Doc ref: 11294/84 • ECHR ID: 001-375

Document date: October 7, 1987

Cited paragraphs only



                      AS TO THE ADMISSIBILITY OF

                      Application No. 11294/84

                      by E.B.

                      against the Netherlands

        The European Commission of Human Rights sitting in private

on 7 October 1987 the following members being present:

              MM. C.A. NØRGAARD, President

                  S. TRECHSEL

                  F. ERMACORA

                  M.A. TRIANTAFYLLIDES

                  E. BUSUTTIL

                  A.S. GÖZÜBÜYÜK

                  A. WEITZEL

                  H.G. SCHERMERS

                  H. DANELIUS

                  G. BATLINER

                  H. VANDENBERGHE

             Mrs.  G.H. THUNE

             Sir  Basil HALL

             Mr.  F. MARTINEZ

             Mrs.  J. LIDDY

             Mr.  H.C. KRÜGER Secretary to the Commission

        Having regard to Article 25 of the Convention for the

Protection of Human Rights and Fundamental Freedoms;

        Having regard to the application introduced on

5 November 1984 by E.B. against the Netherlands and

registered on 10 December 1984 under file N° 11294/84;

        Having regard to the report provided for in Rule 40 of

the Rules of Procedure of the Commission;

        Having regard to the decision of the Commission of 18 July 1986

to communicate the application to the respondent Government;

        Having regard to the written observations of the Government;

        Having deliberated;

        Decides as follows:

&_THE FACTS&S

        The facts of the case as they have been submitted by the

applicant may be summarised as follows:

        The applicant is a Dutch citizen born in 1964 and at present

residing at V., the Netherlands.  In the proceedings before the

Commission she is represented by Mr.  L. Vellerman, a lawyer practising

at Amsterdam.

        It appears that the applicant, who at the relevant time was

employed with a cleaning company, received sickness benefits on the

basis of the Health Insurance Act 1913 (Ziektewet) from

12 October 1982 until 6 June 1983.

        On 6 June 1983, the Occupational Association for Retail,

Craftsmen and Housewives (Bedrijfsvereniging von Detailhandel,

Ambachten en Huisvrouwen) of Utrecht decided that the applicant was

no longer entitled to sickness benefits since she could no longer be

considered unfit for work.

        The applicant, on 30 June 1983, appealed against this decision

to the Appeals Board (Raad van Beroep) of Amsterdam since she

considered that she was still prevented from working because of

illness.

        On 16 December 1983, the President of the Appeals Board

declared the applicant's appeal ill-founded in accordance with the

advice of two permanent medical experts consulted by him in accordance

with Section 135 of the Appeals Act (Beroepswet).

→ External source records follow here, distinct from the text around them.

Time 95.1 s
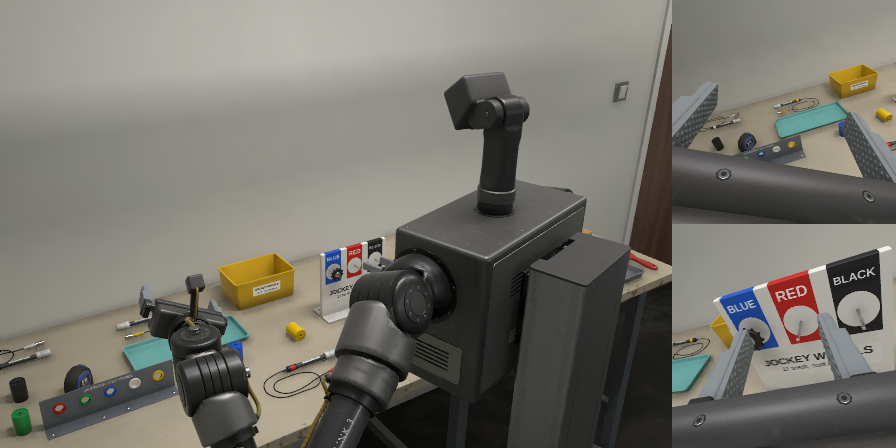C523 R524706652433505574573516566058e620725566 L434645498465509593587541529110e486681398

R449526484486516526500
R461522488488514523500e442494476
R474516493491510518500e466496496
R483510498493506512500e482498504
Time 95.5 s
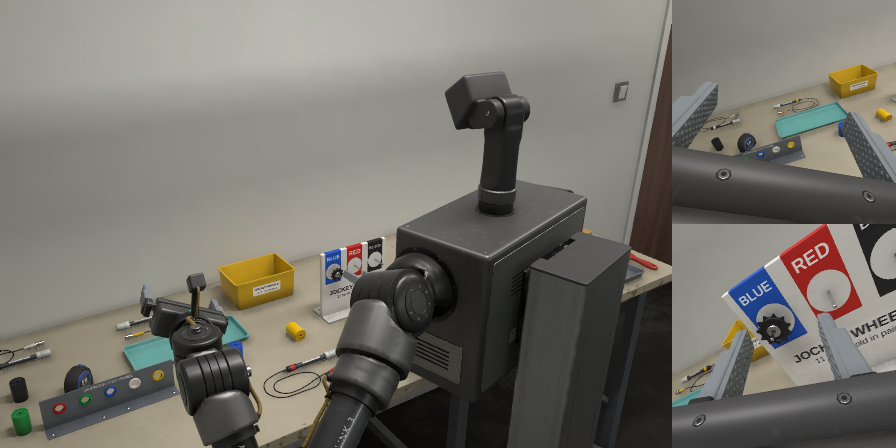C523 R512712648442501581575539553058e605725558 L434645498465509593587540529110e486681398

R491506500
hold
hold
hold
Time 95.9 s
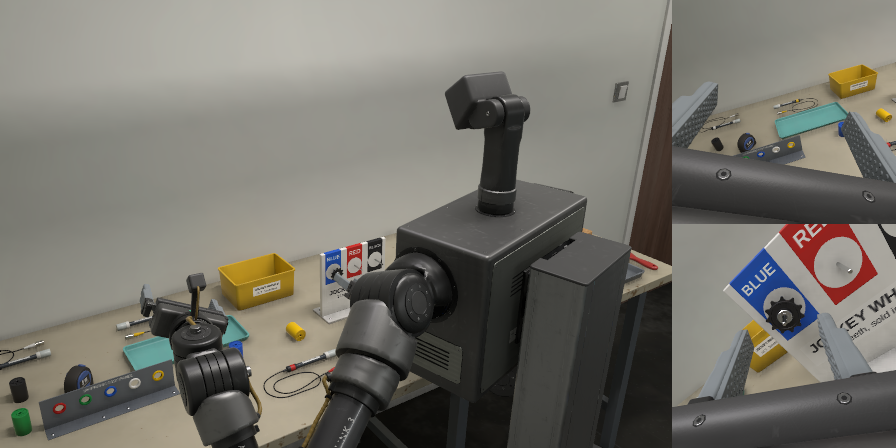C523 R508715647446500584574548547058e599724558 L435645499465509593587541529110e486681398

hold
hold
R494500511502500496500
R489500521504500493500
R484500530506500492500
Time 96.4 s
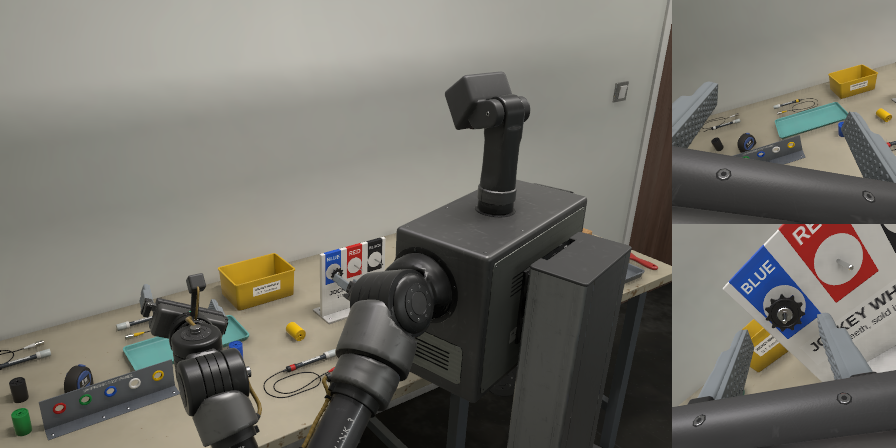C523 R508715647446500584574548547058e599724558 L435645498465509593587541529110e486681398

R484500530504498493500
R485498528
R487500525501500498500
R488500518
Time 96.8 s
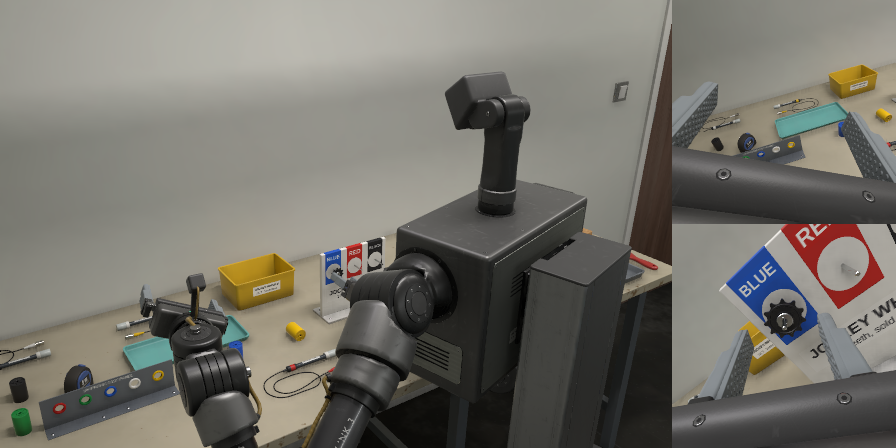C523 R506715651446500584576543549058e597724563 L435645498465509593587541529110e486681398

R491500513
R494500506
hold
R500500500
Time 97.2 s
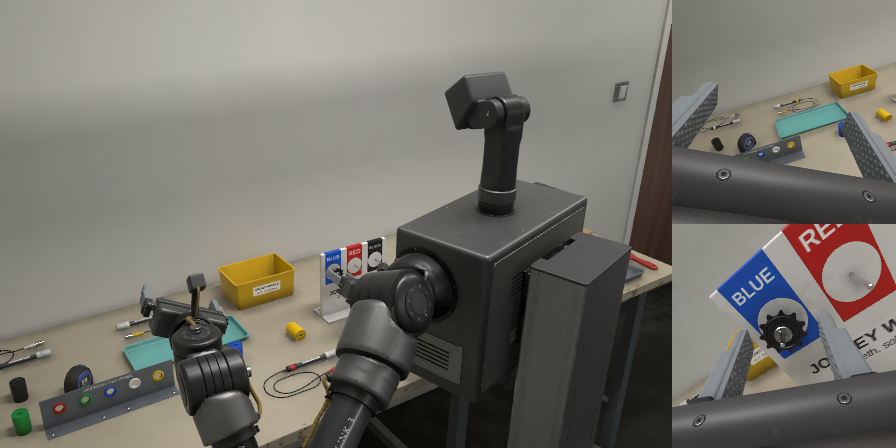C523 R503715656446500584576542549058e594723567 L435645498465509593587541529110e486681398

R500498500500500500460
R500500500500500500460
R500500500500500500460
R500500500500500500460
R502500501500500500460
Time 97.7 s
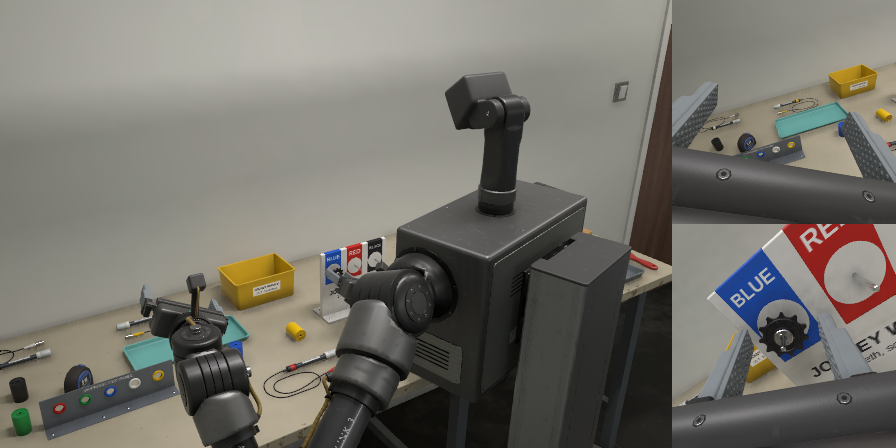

        The applicant thereupon filed an objection (verzet) against

this decision, claiming that she had been denied a fair hearing,

contrary to the requirements of Article 6 para. 1 of the Convention.

        However, on 11 April 1984, the Appeals Board declared the

applicant's objection inadmissible, since none of the grounds set out

in Section 142 para. 1 of the Appeals Act applied.

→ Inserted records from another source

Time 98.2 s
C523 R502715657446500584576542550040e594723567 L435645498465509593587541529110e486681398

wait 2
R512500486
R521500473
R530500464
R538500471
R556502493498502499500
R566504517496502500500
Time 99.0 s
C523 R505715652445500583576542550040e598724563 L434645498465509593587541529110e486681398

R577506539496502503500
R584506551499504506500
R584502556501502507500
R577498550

        Under this provision no appeal is possible unless:

-       the permanent medical expert had already dealt with the case

        in another capacity;

-       the permanent medical expert failed to consult both sides and

        to examine the person concerned as Article 137 of the Act

        prescribes;

-       the decision of the President does not concern the dispute;

-       the President has not followed the advice of the permanent

        medical expert.

        On 17 April 1984, the applicant appealed against this decision

to the Central Appeals Board (Centrale Raad van Beroep) at Utrecht,

but her appeal was declared inadmissible on 16 May 1984, on the sole

ground that Section 142 para. 1 of the Appeals Act provides that

decisions to declare an objection inadmissible are not subject to any

appeal.

&_COMPLAINTS&S

        The applicant complains that she did not have a fair trial

before an independent and impartial tribunal concerning her claim

under the Health Insurance Act.  She contends that the President of

the Appeals Board determined her civil rights without hearing her and

on the basis of reports submitted by the permanent medical experts of

the Appeals Board.

        She also claims that she had no further possibility of

having her civil rights determined after a hearing before an

independent and impartial tribunal.

        The applicant has invoked Article 6 para. 1 of the Convention.

&_PROCEEDINGS BEFORE THE COMMISSION&S

        The application was introduced on 5 November 1984 and

registered on 10 December 1984.

        In view of the similarity of the issues the Commission

adjourned its examination of the case pending the judgment of the

Court in the Feldbrugge case (Judgment of 29 May 1986).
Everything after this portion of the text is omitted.